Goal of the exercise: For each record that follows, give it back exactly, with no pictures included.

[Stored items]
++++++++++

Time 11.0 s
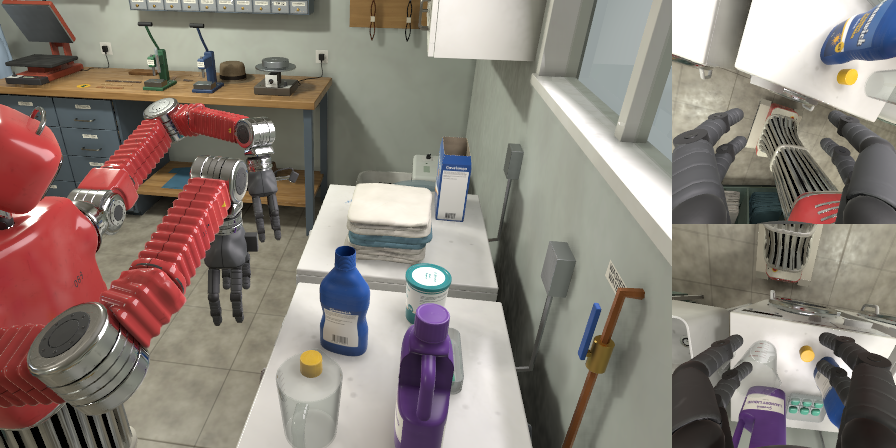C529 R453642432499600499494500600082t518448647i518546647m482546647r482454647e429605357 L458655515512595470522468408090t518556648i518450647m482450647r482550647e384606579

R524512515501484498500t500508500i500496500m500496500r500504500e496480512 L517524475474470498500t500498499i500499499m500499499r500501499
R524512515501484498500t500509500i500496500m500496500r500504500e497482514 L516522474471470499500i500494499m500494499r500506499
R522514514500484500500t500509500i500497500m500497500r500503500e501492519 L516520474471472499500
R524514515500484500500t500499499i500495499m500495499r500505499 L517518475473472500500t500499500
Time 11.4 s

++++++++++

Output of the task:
Time 11.0 s
C529 R453642432499600499494500600082t518448647i518546647m482546647r482454647e429605357 L458655515512595470522468408090t518556648i518450647m482450647r482550647e384606579

R524512515501484498500t500508500i500496500m500496500r500504500e496480512 L517524475474470498500t500498499i500499499m500499499r500501499
R524512515501484498500t500509500i500496500m500496500r500504500e497482514 L516522474471470499500i500494499m500494499r500506499
R522514514500484500500t500509500i500497500m500497500r500503500e501492519 L516520474471472499500
R524514515500484500500t500499499i500495499m500495499r500505499 L517518475473472500500t500499500
Time 11.4 s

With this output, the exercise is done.